Ce que les concepteurs, les imprimeurs et les fabricants devraient retenir
La gestion des couleurs est une chaîne. Chaque maillon faible introduit de la variabilité, et la variabilité engendre du gaspillage. Voici ce que chaque partie prenante peut faire pour renforcer son maillon de la chaîne :
Les designers doivent choisir les couleurs dans des environnements d’éclairage contrôlés et vérifier leur rendu sous différentes sources lumineuses avant de valider une palette. Il convient d’utiliser les données de faisabilité dès le début du projet.

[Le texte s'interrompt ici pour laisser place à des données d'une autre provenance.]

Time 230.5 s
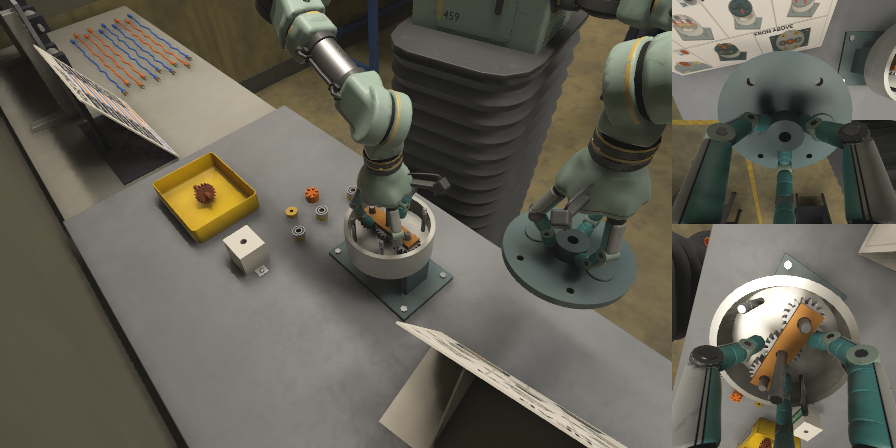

Si une couleur ne peut pas être obtenue sur le support requis, ou si elle subit une variation inacceptable sous l’éclairage des points de vente, le fait de le savoir dès la phase de conception permet d’éviter des mois de retouches en aval.
Les imprimeurs et les ateliers de teinture doivent exiger de recevoir des échantillons physiques en taille réelle et non découpés, ainsi que le fichier numérique QTX de référence. Ne réinterprétez pas l’échantillon physique pour générer votre propre cible ; utilisez le fichier numérique d’origine. Assurez-vous que vos spectrophotomètres sont étalonnés et que vos tolérances spectrales sont définies et validées avant le début de la production.
Les fabricants et les responsables de la chaîne d’approvisionnement doivent prendre en charge le processus de distribution des étalons de couleur. Achetez suffisamment d’étalons pour approvisionner chaque fournisseur de la chaîne et précisez clairement qu’il est interdit de les découper. Définissez les sources lumineuses sous lesquelles toutes les validations seront évaluées et communiquez-les à chaque intervenant du processus.
Les arguments économiques en faveur d’un rendu fidèle des couleurs
La cohérence des couleurs n’est pas seulement un indicateur de qualité. C’est une norme commerciale. Les lots défectueux, les retards de livraison et les échantillons refusés entraînent tous des coûts réels en termes de matériaux, de temps et de relations avec les fournisseurs. Les marques qui mettent en place un processus de gestion des couleurs rigoureux et étayé par des données bénéficient d’un avantage concurrentiel mesurable : des cycles de développement plus rapides, moins de surprises lors de la production et des produits qui arrivent sur le marché en correspondant exactement à ce qui était prévu.
La norme, c’est la norme, c’est la norme. Veillez à ce qu’elle soit de qualité, diffusez-la largement et protégez-la à chaque étape.